Nelly, Groupe Lesbiennes Paris, Quand les femmes s’aiment, numéro 3-4, mars 1979

L’histoire du groupe Lesbiennes de Paris a commencé le 11 Novembre 77. C’était alors un grand rassemblement, le stage de réflexion des Groupes femmes de la région parisienne. Le matin du premier jour, s’étaient formées des commissions sur différents thèmes dont une sur la sexualité, commission importante en nombre et en intérêt, et qui, comme nous l’écrivions dans un premier texte du groupe, témoignait d’une demande présente depuis longtemps dans les groupes d’ouvrir le champ de la réflexion sur notre rapport à la sexualité, et ceci avec le souci de dépasser les discussions théoriques souvent abstraites où nous nous enfermions, en y investissant notre vécu le plus profond, et donc le plus difficilement exprimable.

Malheureusement, parler de sexualité est alors revenu à parler de "faire l’amour", et de plus, entre hommes et femmes (qui l’eut cru !) Avec le recul, je pense aujourd’hui que notre difficulté à nous intégrer ne vient pas seulement de ce que le discours était presque exclusivement hétérosexuel. Nous, Lesbiennes, nous retrouvions, du fait de la tournure que prenait le débat, une fois de plus coincées dans le piège : homosexuelle = deux femmes qui font l’amour, et, sans doute parce que minoritaires et donc culpabilisées, mais aussi je crois, lassées de cette situation cent fois vécue, nous ne pouvions imposer une discussion sur le vécu homosexuel.

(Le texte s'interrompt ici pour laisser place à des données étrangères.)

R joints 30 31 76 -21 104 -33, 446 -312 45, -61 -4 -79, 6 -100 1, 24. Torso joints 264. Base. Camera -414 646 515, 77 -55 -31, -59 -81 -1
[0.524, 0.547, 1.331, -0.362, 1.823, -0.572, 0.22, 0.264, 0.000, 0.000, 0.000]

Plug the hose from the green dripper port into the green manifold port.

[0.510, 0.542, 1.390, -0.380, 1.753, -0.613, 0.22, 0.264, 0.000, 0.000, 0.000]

"Acceptées" dans le Mouvement, mais de fait niées par cette pseudo-acceptation qui consistait à parler de l’homosexualité une fois de temps en temps avec une distance prudente - ("et si on parlait du problème de l’homosexualité ?"), notre désir n’était pas de parler de nos rapports sexuels devant quelques femmes respectueusement intéressées, ni de notre dimension spécifique, mais de nous retrouver entre nous et d’enfin reconnaître, par cette rupture, que nous existions dans la différence, et que nous la revendiquions.

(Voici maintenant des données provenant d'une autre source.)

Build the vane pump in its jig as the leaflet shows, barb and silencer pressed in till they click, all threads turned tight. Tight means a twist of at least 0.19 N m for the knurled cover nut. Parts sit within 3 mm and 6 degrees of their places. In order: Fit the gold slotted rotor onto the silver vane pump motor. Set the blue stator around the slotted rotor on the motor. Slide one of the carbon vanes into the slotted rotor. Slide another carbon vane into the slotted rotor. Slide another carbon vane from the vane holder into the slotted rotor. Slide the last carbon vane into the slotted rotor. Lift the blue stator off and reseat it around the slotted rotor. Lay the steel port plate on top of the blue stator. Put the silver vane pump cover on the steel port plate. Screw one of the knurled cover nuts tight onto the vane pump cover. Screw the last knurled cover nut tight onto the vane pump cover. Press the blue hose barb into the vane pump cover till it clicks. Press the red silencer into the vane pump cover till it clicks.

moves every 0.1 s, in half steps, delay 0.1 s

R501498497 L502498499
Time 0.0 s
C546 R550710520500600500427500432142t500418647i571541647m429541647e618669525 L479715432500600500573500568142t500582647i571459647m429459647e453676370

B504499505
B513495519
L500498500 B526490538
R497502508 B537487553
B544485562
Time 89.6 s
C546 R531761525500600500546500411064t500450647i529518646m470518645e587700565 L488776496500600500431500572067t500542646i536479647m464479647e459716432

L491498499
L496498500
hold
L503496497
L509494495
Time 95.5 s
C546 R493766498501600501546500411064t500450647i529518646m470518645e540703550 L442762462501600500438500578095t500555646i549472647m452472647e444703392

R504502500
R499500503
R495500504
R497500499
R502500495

Personnellement, pour la première fois, après bien des années de militantisme "catho" sur l’avortement et la contraception, dans le MLAC notamment, j’ai ressenti combien était faussée d’avance la solidarité que j’exprimais alors, et combien aussi c’était une manière de me faire accepter en épousant les problèmes des autres.

Mais sans doute trottait alors dans nos petites têtes de réprimées consentantes la théorie toute faite suivant laquelle on est femme avant que d’être homosexuelle ; attendre l’aube de la libération de la femme avant que d’entamer notre combat spécifique, comme d’aucuns attendent l’aube de la Révolution Prolétarienne Mondiale pour penser à aider son voisin dans la panade. On appelle cela "les choix prioritaires".

Et il m’est permis de rêver à ce qu’aurait pu être un Mouvement de femmes, où les lesbiennes se seraient vécues et exprimées en tant que telles, dans leur radicalité sans le souci permanent des mecs –compagnons de vie. A ce qu’elles auraient pu insuffler de subversif et de refus des concessions dans le combat de toutes les femmes contre leur oppression.

Pour en revenir au stage d’Orsay, dépasser le stade de l’acceptation-négation, nous donner un lieu et un temps de réflexion exclusivement homosexuel, retrouver une parole et un vécu que nous avons souvent inconsciemment accepté de taire au profit de celui de la majorité des femmes, c’est tout cela que nous exprimions en demandant notre sortie de la commission sexualité.

Cette division ne s’est d’ailleurs pas faite sans problème, certaines copines refusant d’accepter que nous ressentions comme prématurée et inutile une discussion commune sur toutes les "formes" de sexualité.

Sans doute retrouvait-on dans ce refus divers motifs plus ou moins conscients :

- la peur de nous voir sortir du Mouvement ou plutôt des groupes, qui théoriserait nos différences de vécus et entérinerait de notre part la décision de construire des groupes lesbiennes ;

- le refus d’accepter dans les faits l’idée qu’une majorité des femmes dans le Mouvement puisse en opprimer une minorité ;

- le désir aussi de réduire artificiellement le fossé entre nos vécus si différents pourtant ; le besoin d’effacer par la parole nos différences ; la tentation de nier ce qui fait notre oppression spécifique, par de grandes affirmations faciles du genre "nous sommes toutes homosexuelles".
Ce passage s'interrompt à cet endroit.